Oct 12 2009
I think I’ve found a useful distinction between the “search” and “news” problems. News organizations like to complain that search engines are taking their business, but that’s only because no one has yet built a passable news engine.
Search is when the user asks the computer for a particular type of information, and the computer finds it.
News is when the computer has to figure out, by itself, what information a user wants in each moment.
This definition has useful consequences. For example, it says that accurately modeling the user and their needs is going to be absolutely essential for news, because the news problem doesn’t have a query to go on. All a news selection algorithm can know is what the user has done in the past. For this reason, I don’t believe that online news systems can truly be useful until they take into account everything of ourselves that we’ve put online, including Facebook profiles and emails, and viewing histories.
And yes, I do want my news engine to keep track of cool YouTube uploads and recommend videos to me. This in addition to telling me that Iran has a secret uranium enrichment facility. In the online era, “news” probably just means recently published useful information, of which journalistic reporting is clearly a very small segment.
It’s worth remembering that keyword web search wasn’t all that useful until Google debuted in 1998 with an early version of the now-classic PageRank algorithm. I suspect that we have not yet seen the equivalent for news. In other words, the first killer news app has yet to be deployed. Because such an app will need to know a great deal about you, it will probably pull in data from Facebook and Gmail, at a minimum. But no one really knows yet how to turn a pile of emails into a filter that selects from the best of the web, blogosphere, Twitter, and mainstream media.
Classic journalism organizations are at a disadvantage in designing modern news apps, because broadcast media taught them bad habits. News organizations still think in terms of editors who select content for the audience. This one-size fits all attitude seems ridiculous in the internet era, a relic of the age when it would have been inconceivably expensive to print a different paper for each customer.

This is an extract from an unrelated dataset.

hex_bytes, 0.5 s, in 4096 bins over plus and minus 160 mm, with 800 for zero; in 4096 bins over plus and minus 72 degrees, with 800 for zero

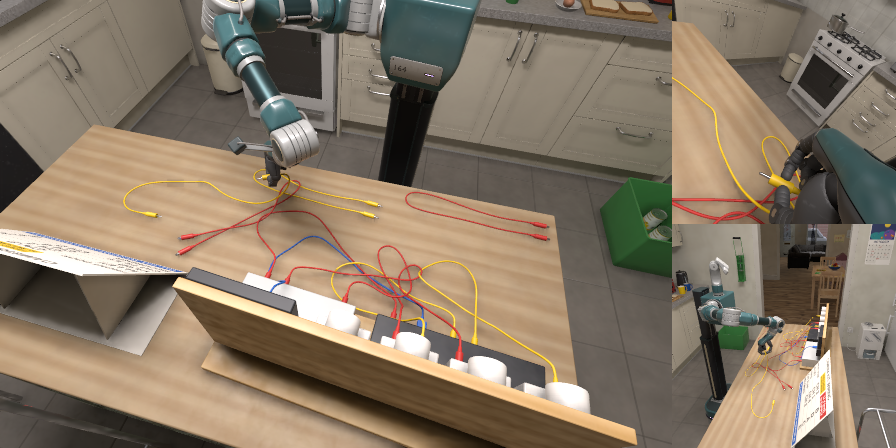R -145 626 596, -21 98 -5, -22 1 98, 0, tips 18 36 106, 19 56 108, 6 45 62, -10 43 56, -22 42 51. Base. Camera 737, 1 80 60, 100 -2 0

Of course, there are some serious potential problems with the logical end-goal of total customization. The loss of a socially shared narrative is one; the Daily Me effect where an individual is never challenged by anything outside of what they already believe is another. But shared narratives seem to emerge in social networks regardless of how we organize them — this is the core meaning of something “going viral.” And I believe the narcissism problem can be addressed through information maps. In fact, maps are so important that we should add another required feature to our hypothetical killer news app: it must in some way present a useful menu of the vast scope of available information. This is another function that existing search products have hardly begun to address.
Not that we have algorithms today that are as good as human editors as putting together a front page. But we will. Netflix’s recent million dollar award for a 10% improvement in their film recommendation system is a useful reminder of how seriously certain companies are taking the problem of predicting user preferences.